運動がもたらす健康効果は立証されており、生活習慣病やがん、認知症をもたらす慢性炎症は、筋肉を動かすと分泌されるマイオカインという物質で抑制できることがわかっている。腰痛・肩こりの解消においても日常生活の活動量を上げることが必須で、スポーツクラブ通いが続かない人は、ウオーキングや駅の階段を使う低強度の運動を行うだけでも効果は十分。
 「私の考える一番の薬は『美ポジで早歩き』です。おへそを引き込み、体幹のインナーマッスルである腹横筋と多裂筋を稼働させた美ポジ姿勢は、腰痛借金をためない状態。ウォーキング中はこの姿勢を意識して」とアドバイス。美ポジ姿勢を保つ「美ポジ体操」も体験した。



マインドフルネスで心的要因にアプローチ
ストレスからくる腰痛・肩こりの対策はどうか。
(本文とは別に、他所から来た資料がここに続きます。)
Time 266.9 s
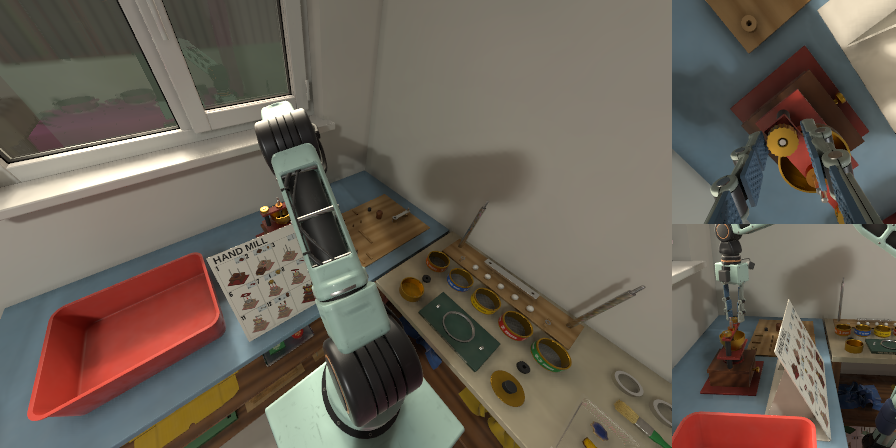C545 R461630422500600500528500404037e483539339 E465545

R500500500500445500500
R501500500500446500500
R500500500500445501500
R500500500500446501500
不安や緊張が続くと脳の扁桃体が過剰に働き、痛みを感じやすくなるため、好きな音楽を聞くなどし、幸福ホルモンのドーパミンとセロトニンの分泌をセルフコントロールする必要がある。
脳のコントロールには、最近話題の「マインドフルネス」が効果的だという。このメソッドは、目を閉じて呼吸に集中して今この瞬間に意識を向け、過去や未来の不安に振り回されない意識の状態を習慣づけるもの。しかし実際に行ってみると、雑念がわき集中するのは想像以上に難しい。そんなときは「アー」「オー」「ムー」と発声しながら、胃・胸・頭が振動するイメージを持つと、雑念に意識が向かなくなる。また、「具体的な数字を出してみる」方法もストレス軽減には効果が期待できる。苦手な上司と会うことを考えると前日から憂うつになる。しかし上司との接触時間は30分。勤務時間8時間を100%とすると、このストレスフルな時間はわずか6・2%。数字に出すと「なんだこれだけか」と心が軽くなる。
このメソッドを参考に、骨格の位置調整やインナーマッスルの賦活・強化、メンタル運動でマイオカインや幸福ホルモンなど内因性物質の活性化を図ることで、従業員の腰痛・肩こり・メンタルヘルスの不調が解消され、企業の生産性アップにもつながると、松平先生は結んだ。。